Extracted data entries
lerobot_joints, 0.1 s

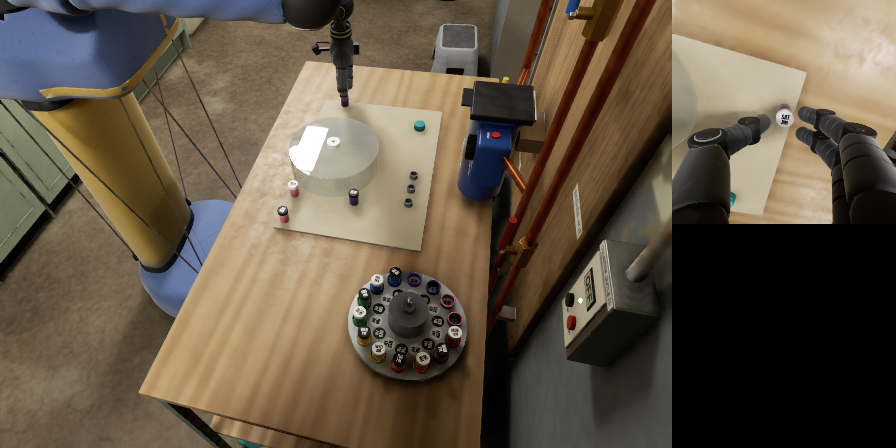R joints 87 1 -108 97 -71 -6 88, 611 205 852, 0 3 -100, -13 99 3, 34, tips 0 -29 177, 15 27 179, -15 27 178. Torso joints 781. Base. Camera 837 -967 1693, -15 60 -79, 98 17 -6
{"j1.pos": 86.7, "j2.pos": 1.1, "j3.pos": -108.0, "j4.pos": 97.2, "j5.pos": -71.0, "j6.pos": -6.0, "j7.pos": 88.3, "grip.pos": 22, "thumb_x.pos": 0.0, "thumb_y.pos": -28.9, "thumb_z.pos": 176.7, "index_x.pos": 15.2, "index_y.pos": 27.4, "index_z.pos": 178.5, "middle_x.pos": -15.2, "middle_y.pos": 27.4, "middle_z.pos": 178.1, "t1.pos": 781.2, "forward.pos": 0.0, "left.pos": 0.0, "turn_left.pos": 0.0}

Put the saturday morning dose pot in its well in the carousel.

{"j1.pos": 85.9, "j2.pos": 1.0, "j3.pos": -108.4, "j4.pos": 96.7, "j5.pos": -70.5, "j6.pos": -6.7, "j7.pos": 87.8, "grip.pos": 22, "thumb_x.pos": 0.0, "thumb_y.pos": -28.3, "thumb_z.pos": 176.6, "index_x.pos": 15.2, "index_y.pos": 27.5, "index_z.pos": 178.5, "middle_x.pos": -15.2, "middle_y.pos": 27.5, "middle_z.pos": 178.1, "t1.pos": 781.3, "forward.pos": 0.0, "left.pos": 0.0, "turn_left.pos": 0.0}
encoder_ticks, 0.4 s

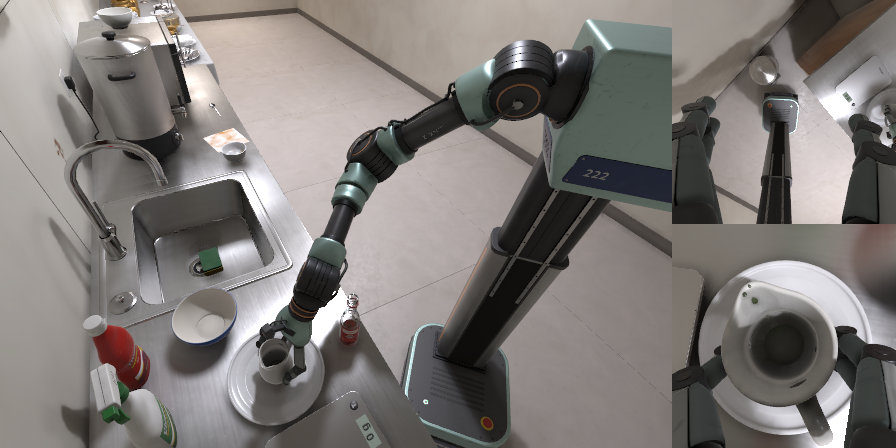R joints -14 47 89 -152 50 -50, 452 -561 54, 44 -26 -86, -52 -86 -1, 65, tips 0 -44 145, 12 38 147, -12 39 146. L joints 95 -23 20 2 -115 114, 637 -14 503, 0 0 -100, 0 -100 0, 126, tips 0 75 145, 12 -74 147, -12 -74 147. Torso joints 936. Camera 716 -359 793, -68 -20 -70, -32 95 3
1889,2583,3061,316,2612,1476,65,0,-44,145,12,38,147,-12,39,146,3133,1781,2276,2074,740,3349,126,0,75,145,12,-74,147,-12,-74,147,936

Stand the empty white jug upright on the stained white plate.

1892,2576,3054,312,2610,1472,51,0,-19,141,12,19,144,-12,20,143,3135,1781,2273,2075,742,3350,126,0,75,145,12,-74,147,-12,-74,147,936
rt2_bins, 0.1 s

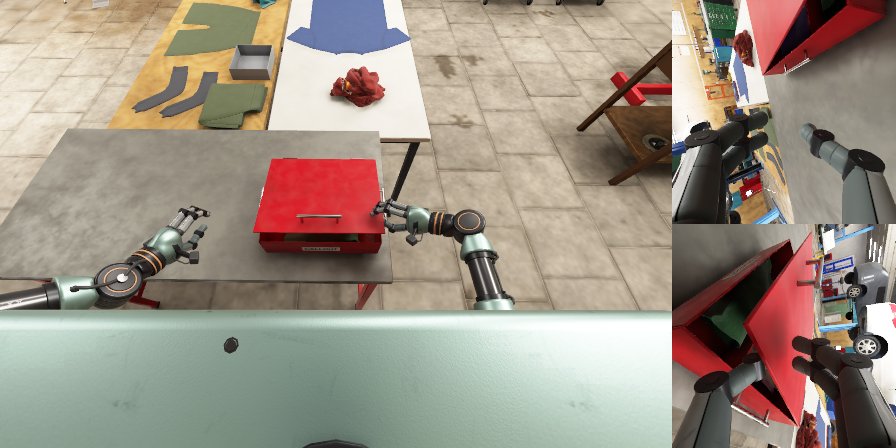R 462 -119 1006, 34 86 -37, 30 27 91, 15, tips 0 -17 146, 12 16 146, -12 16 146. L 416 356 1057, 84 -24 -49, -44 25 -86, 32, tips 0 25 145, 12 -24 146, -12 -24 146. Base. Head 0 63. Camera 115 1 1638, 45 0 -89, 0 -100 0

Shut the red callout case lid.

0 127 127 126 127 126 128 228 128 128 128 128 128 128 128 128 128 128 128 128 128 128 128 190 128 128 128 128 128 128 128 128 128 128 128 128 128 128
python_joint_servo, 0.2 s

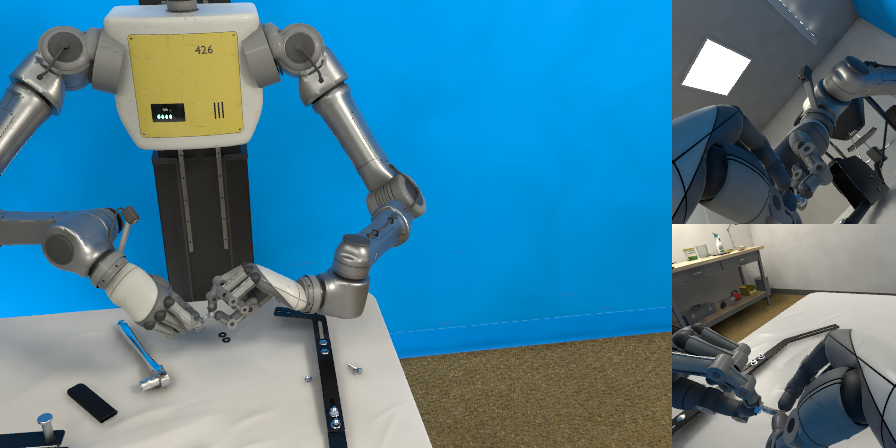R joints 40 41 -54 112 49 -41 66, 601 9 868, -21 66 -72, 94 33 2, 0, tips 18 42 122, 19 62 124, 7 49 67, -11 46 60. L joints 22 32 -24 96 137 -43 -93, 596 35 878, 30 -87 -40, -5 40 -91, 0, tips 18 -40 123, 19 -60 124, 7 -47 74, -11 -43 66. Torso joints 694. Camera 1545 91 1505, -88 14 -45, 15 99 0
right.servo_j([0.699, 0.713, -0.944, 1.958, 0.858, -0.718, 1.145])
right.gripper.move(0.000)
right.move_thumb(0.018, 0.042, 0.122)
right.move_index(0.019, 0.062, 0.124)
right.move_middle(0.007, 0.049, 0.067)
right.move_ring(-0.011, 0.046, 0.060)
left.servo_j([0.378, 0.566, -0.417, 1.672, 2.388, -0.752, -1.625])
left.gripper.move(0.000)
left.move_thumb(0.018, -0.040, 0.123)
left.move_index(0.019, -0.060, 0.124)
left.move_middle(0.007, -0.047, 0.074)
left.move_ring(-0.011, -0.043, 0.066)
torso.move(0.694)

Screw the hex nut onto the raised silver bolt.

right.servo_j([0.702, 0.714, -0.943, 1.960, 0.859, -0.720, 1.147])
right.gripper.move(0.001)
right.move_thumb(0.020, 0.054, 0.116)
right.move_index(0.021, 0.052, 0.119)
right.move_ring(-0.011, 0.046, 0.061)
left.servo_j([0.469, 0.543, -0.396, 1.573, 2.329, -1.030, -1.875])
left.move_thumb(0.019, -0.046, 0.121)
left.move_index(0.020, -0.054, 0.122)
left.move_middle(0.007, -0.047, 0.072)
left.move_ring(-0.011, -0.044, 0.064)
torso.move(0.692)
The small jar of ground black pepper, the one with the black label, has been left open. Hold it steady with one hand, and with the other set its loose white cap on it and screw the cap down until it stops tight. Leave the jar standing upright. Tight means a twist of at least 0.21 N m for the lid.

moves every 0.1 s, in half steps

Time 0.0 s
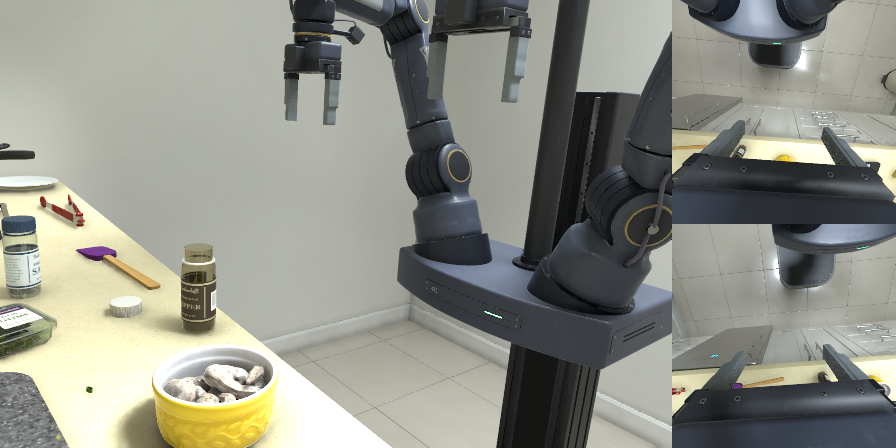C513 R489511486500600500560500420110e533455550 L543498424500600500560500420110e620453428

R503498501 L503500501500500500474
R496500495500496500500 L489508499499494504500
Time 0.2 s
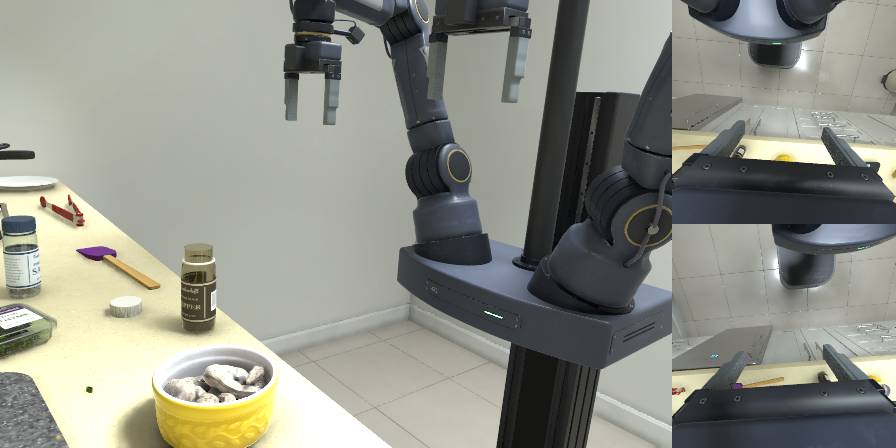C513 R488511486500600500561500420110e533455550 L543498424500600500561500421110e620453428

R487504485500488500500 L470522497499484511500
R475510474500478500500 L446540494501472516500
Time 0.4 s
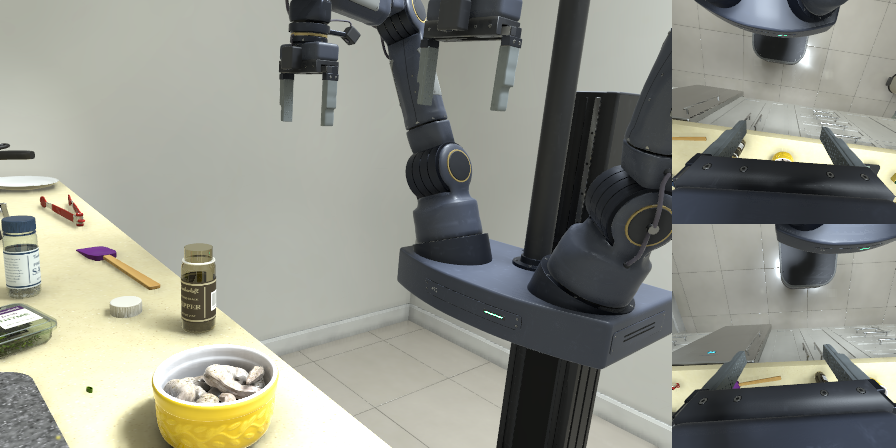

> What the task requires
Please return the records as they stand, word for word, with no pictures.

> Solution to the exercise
lerobot_joints, 0.1 s

R joints 87 1 -108 97 -71 -6 88, 611 205 852, 0 3 -100, -13 99 3, 34, tips 0 -29 177, 15 27 179, -15 27 178. Torso joints 781. Base. Camera 837 -967 1693, -15 60 -79, 98 17 -6
{"j1.pos": 86.7, "j2.pos": 1.1, "j3.pos": -108.0, "j4.pos": 97.2, "j5.pos": -71.0, "j6.pos": -6.0, "j7.pos": 88.3, "grip.pos": 22, "thumb_x.pos": 0.0, "thumb_y.pos": -28.9, "thumb_z.pos": 176.7, "index_x.pos": 15.2, "index_y.pos": 27.4, "index_z.pos": 178.5, "middle_x.pos": -15.2, "middle_y.pos": 27.4, "middle_z.pos": 178.1, "t1.pos": 781.2, "forward.pos": 0.0, "left.pos": 0.0, "turn_left.pos": 0.0}

Put the saturday morning dose pot in its well in the carousel.

{"j1.pos": 85.9, "j2.pos": 1.0, "j3.pos": -108.4, "j4.pos": 96.7, "j5.pos": -70.5, "j6.pos": -6.7, "j7.pos": 87.8, "grip.pos": 22, "thumb_x.pos": 0.0, "thumb_y.pos": -28.3, "thumb_z.pos": 176.6, "index_x.pos": 15.2, "index_y.pos": 27.5, "index_z.pos": 178.5, "middle_x.pos": -15.2, "middle_y.pos": 27.5, "middle_z.pos": 178.1, "t1.pos": 781.3, "forward.pos": 0.0, "left.pos": 0.0, "turn_left.pos": 0.0}
encoder_ticks, 0.4 s

R joints -14 47 89 -152 50 -50, 452 -561 54, 44 -26 -86, -52 -86 -1, 65, tips 0 -44 145, 12 38 147, -12 39 146. L joints 95 -23 20 2 -115 114, 637 -14 503, 0 0 -100, 0 -100 0, 126, tips 0 75 145, 12 -74 147, -12 -74 147. Torso joints 936. Camera 716 -359 793, -68 -20 -70, -32 95 3
1889,2583,3061,316,2612,1476,65,0,-44,145,12,38,147,-12,39,146,3133,1781,2276,2074,740,3349,126,0,75,145,12,-74,147,-12,-74,147,936

Stand the empty white jug upright on the stained white plate.

1892,2576,3054,312,2610,1472,51,0,-19,141,12,19,144,-12,20,143,3135,1781,2273,2075,742,3350,126,0,75,145,12,-74,147,-12,-74,147,936
rt2_bins, 0.1 s

R 462 -119 1006, 34 86 -37, 30 27 91, 15, tips 0 -17 146, 12 16 146, -12 16 146. L 416 356 1057, 84 -24 -49, -44 25 -86, 32, tips 0 25 145, 12 -24 146, -12 -24 146. Base. Head 0 63. Camera 115 1 1638, 45 0 -89, 0 -100 0

Shut the red callout case lid.

0 127 127 126 127 126 128 228 128 128 128 128 128 128 128 128 128 128 128 128 128 128 128 190 128 128 128 128 128 128 128 128 128 128 128 128 128 128
python_joint_servo, 0.2 s

R joints 40 41 -54 112 49 -41 66, 601 9 868, -21 66 -72, 94 33 2, 0, tips 18 42 122, 19 62 124, 7 49 67, -11 46 60. L joints 22 32 -24 96 137 -43 -93, 596 35 878, 30 -87 -40, -5 40 -91, 0, tips 18 -40 123, 19 -60 124, 7 -47 74, -11 -43 66. Torso joints 694. Camera 1545 91 1505, -88 14 -45, 15 99 0
right.servo_j([0.699, 0.713, -0.944, 1.958, 0.858, -0.718, 1.145])
right.gripper.move(0.000)
right.move_thumb(0.018, 0.042, 0.122)
right.move_index(0.019, 0.062, 0.124)
right.move_middle(0.007, 0.049, 0.067)
right.move_ring(-0.011, 0.046, 0.060)
left.servo_j([0.378, 0.566, -0.417, 1.672, 2.388, -0.752, -1.625])
left.gripper.move(0.000)
left.move_thumb(0.018, -0.040, 0.123)
left.move_index(0.019, -0.060, 0.124)
left.move_middle(0.007, -0.047, 0.074)
left.move_ring(-0.011, -0.043, 0.066)
torso.move(0.694)

Screw the hex nut onto the raised silver bolt.

right.servo_j([0.702, 0.714, -0.943, 1.960, 0.859, -0.720, 1.147])
right.gripper.move(0.001)
right.move_thumb(0.020, 0.054, 0.116)
right.move_index(0.021, 0.052, 0.119)
right.move_ring(-0.011, 0.046, 0.061)
left.servo_j([0.469, 0.543, -0.396, 1.573, 2.329, -1.030, -1.875])
left.move_thumb(0.019, -0.046, 0.121)
left.move_index(0.020, -0.054, 0.122)
left.move_middle(0.007, -0.047, 0.072)
left.move_ring(-0.011, -0.044, 0.064)
torso.move(0.692)
The small jar of ground black pepper, the one with the black label, has been left open. Hold it steady with one hand, and with the other set its loose white cap on it and screw the cap down until it stops tight. Leave the jar standing upright. Tight means a twist of at least 0.21 N m for the lid.

moves every 0.1 s, in half steps

Time 0.0 s
C513 R489511486500600500560500420110e533455550 L543498424500600500560500420110e620453428

R503498501 L503500501500500500474
R496500495500496500500 L489508499499494504500
Time 0.2 s
C513 R488511486500600500561500420110e533455550 L543498424500600500561500421110e620453428

R487504485500488500500 L470522497499484511500
R475510474500478500500 L446540494501472516500
Time 0.4 s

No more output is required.